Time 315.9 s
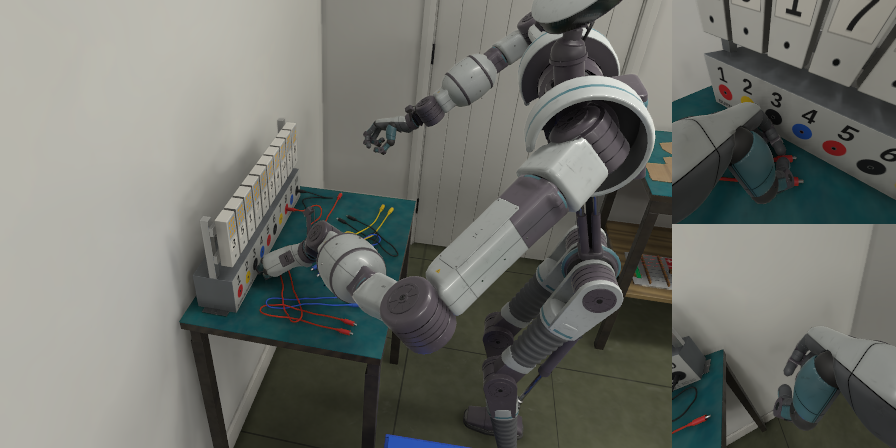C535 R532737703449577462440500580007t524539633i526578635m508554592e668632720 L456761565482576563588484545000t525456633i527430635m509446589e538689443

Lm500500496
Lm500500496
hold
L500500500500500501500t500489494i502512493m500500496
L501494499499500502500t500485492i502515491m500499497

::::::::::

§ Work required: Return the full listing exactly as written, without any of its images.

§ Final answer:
Time 315.9 s
C535 R532737703449577462440500580007t524539633i526578635m508554592e668632720 L456761565482576563588484545000t525456633i527430635m509446589e538689443

Lm500500496
Lm500500496
hold
L500500500500500501500t500489494i502512493m500500496
L501494499499500502500t500485492i502515491m500499497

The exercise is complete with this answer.